Supermicro have used a non-standard, non-rfc-compliant encoding scheme for their authorization attribute.
If you look at the format of Vendor-Specific
0 1 2 3
0 1 2 3 4 5 6 7 8 9 0 1 2 3 4 5 6 7 8 9 0 1 2 3 4 5 6 7 8 9 0 1
+-+-+-+-+-+-+-+-+-+-+-+-+-+-+-+-+-+-+-+-+-+-+-+-+-+-+-+-+-+-+-+-+
| Type | Length | Vendor-Id
+-+-+-+-+-+-+-+-+-+-+-+-+-+-+-+-+-+-+-+-+-+-+-+-+-+-+-+-+-+-+-+-+
Vendor-Id (cont) | String...
+-+-+-+-+-+-+-+-+-+-+-+-+-+-+-+-+-+-+-+-+-+-+-+-+-
There's meant to be a 32bit PEN at the start of the attribute. But they've just inserted a string value there.
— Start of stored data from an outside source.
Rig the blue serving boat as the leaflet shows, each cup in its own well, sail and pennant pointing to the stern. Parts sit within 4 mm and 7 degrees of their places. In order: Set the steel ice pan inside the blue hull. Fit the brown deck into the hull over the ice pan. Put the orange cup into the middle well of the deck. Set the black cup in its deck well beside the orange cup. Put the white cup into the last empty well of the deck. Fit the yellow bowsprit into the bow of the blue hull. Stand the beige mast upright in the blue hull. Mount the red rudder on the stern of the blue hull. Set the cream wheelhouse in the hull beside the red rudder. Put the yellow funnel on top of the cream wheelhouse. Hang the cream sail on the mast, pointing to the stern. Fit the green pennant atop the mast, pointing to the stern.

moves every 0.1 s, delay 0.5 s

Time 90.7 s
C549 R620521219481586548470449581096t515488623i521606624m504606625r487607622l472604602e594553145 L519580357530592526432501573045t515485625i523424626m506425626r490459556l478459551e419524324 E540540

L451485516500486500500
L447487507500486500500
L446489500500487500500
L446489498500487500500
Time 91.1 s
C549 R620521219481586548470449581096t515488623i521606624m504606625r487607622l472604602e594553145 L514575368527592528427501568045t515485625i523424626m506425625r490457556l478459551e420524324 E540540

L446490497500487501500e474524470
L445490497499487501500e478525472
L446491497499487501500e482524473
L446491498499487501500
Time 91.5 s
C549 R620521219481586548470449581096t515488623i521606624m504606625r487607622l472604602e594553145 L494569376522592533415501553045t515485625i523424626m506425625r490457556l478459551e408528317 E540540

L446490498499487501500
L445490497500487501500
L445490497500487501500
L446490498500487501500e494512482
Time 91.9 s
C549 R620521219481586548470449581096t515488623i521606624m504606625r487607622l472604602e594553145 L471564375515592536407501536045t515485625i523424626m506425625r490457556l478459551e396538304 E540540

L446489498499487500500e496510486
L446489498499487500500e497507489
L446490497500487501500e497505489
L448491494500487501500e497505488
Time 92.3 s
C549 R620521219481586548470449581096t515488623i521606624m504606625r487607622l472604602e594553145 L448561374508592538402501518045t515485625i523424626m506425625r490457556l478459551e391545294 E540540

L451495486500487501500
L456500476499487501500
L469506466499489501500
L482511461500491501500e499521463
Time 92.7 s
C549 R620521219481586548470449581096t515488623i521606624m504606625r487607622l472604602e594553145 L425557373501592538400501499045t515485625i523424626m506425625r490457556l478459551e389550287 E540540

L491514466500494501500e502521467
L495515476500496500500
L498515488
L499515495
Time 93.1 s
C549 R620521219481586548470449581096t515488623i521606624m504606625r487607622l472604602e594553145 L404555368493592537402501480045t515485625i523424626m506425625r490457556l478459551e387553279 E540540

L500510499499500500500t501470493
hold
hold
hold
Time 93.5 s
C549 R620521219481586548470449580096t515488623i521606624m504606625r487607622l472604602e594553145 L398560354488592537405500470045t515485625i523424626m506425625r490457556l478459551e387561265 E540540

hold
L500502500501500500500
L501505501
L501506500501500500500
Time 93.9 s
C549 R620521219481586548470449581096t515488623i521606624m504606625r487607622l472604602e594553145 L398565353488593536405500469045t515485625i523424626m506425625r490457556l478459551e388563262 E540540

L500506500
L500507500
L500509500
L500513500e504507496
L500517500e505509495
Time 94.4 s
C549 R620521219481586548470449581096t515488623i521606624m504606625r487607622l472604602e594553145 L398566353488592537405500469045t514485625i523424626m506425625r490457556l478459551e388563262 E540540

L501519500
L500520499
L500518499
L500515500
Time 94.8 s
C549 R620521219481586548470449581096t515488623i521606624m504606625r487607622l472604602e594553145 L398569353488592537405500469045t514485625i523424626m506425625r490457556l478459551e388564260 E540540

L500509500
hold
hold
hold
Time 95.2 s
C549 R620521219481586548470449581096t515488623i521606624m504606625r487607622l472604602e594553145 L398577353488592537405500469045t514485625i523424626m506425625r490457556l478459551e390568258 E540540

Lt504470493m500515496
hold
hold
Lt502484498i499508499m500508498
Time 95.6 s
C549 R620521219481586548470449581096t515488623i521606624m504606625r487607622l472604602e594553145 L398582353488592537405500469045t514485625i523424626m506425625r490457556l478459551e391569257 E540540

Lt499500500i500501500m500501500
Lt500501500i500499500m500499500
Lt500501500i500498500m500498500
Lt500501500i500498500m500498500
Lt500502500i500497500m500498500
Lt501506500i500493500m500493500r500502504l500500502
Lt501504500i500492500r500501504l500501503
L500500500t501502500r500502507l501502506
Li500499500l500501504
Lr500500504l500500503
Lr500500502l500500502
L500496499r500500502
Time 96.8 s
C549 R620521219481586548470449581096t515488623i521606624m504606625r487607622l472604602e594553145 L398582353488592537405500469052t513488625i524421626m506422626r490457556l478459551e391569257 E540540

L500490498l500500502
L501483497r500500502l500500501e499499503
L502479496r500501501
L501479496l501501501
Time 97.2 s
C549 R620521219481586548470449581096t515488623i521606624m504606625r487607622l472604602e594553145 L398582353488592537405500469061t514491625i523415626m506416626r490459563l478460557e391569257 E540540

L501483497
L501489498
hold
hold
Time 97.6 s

The only way you could get this working (If the "It does not conform" option doesn't help) would to be use another RADIUS server as a gateway, translating an RFC attribute like Service-Type to the malformed Supermicro attribute.
FreeRADIUS and radiator could likely be configured to do this.
FreeRADIUS >= 3.0.0 has explicit provisions for dealing with malformed attributes. They get marked up as unknown octet types when received from an external server, so they can be passed through when proxying.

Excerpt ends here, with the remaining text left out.